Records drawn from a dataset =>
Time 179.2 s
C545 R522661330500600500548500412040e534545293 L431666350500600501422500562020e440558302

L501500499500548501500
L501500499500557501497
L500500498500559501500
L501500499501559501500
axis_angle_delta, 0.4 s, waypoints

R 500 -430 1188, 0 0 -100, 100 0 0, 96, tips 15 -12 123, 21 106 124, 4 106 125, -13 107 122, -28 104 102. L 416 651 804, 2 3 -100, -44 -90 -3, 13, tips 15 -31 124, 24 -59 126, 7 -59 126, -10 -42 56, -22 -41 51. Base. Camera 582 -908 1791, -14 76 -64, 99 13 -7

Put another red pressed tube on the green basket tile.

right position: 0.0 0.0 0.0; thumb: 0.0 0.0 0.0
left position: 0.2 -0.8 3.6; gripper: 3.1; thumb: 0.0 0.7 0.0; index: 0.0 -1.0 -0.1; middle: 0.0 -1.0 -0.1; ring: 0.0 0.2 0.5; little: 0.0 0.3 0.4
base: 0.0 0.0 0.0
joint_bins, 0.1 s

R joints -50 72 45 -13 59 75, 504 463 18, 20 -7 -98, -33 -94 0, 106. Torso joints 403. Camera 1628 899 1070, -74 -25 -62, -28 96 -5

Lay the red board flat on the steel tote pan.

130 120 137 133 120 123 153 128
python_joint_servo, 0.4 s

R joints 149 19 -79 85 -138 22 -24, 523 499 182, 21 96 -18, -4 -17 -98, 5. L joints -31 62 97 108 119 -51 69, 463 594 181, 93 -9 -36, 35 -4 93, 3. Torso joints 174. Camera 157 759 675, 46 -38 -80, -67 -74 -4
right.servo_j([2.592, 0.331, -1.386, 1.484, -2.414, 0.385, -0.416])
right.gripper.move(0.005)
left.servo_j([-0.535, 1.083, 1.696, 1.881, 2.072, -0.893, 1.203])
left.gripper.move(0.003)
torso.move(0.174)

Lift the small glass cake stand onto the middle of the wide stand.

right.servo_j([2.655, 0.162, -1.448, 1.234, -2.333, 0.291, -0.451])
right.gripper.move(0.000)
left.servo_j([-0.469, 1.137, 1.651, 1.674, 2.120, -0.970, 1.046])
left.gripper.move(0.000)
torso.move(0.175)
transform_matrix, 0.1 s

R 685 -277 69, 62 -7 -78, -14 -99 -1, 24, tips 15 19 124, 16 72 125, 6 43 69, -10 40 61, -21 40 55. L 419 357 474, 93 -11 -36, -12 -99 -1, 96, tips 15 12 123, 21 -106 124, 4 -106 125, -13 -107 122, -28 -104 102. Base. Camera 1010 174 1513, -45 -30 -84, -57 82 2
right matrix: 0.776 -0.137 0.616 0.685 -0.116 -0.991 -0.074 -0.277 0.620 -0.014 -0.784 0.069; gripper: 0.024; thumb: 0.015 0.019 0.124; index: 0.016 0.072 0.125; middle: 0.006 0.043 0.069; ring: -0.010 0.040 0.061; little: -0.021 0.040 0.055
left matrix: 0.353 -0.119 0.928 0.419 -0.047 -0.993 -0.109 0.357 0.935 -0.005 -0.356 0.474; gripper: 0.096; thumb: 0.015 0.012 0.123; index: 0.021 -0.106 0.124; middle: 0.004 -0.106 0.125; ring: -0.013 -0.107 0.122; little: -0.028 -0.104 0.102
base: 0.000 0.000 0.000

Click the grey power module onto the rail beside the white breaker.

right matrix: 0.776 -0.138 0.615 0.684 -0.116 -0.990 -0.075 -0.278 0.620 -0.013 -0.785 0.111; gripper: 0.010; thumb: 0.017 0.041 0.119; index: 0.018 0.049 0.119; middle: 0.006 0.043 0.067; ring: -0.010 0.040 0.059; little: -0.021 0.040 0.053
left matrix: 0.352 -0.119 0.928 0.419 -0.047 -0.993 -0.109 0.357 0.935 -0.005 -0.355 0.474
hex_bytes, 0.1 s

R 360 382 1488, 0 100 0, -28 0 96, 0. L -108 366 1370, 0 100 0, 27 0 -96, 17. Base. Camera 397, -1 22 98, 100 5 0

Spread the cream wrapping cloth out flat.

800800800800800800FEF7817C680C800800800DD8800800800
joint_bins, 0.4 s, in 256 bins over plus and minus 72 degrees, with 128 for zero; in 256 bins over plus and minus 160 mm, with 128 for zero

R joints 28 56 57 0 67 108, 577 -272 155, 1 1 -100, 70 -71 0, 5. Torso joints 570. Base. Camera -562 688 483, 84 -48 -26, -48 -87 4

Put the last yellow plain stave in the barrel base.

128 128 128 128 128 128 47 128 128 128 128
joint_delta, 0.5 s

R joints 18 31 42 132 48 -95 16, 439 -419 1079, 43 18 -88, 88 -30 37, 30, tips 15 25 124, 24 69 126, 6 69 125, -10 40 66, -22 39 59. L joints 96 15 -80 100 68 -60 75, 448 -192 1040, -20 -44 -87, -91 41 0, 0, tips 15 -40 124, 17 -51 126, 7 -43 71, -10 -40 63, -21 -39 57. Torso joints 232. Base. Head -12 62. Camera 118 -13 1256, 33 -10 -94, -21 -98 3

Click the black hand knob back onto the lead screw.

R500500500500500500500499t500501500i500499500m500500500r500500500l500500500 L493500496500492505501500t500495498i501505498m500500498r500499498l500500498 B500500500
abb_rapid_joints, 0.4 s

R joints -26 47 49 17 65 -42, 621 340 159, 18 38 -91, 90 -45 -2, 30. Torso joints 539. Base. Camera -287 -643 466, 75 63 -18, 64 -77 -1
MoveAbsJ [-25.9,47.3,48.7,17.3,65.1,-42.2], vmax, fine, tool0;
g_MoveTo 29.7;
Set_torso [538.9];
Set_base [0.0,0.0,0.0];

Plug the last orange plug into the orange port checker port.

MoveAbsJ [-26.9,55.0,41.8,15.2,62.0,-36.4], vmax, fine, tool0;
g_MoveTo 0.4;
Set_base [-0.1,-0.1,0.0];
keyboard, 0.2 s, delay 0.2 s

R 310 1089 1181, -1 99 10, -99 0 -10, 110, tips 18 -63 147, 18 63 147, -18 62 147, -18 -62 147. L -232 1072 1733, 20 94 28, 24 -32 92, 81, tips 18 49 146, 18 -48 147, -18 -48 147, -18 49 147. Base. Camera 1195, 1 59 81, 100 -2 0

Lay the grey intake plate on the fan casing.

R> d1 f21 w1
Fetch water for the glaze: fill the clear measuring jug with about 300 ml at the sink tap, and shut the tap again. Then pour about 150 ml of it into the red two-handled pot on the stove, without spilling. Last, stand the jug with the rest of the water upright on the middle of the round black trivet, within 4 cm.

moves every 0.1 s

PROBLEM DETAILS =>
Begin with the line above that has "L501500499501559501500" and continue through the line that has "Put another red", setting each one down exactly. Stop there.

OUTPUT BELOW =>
L501500499501559501500
axis_angle_delta, 0.4 s, waypoints

R 500 -430 1188, 0 0 -100, 100 0 0, 96, tips 15 -12 123, 21 106 124, 4 106 125, -13 107 122, -28 104 102. L 416 651 804, 2 3 -100, -44 -90 -3, 13, tips 15 -31 124, 24 -59 126, 7 -59 126, -10 -42 56, -22 -41 51. Base. Camera 582 -908 1791, -14 76 -64, 99 13 -7

Put another red pressed tube on the green basket tile.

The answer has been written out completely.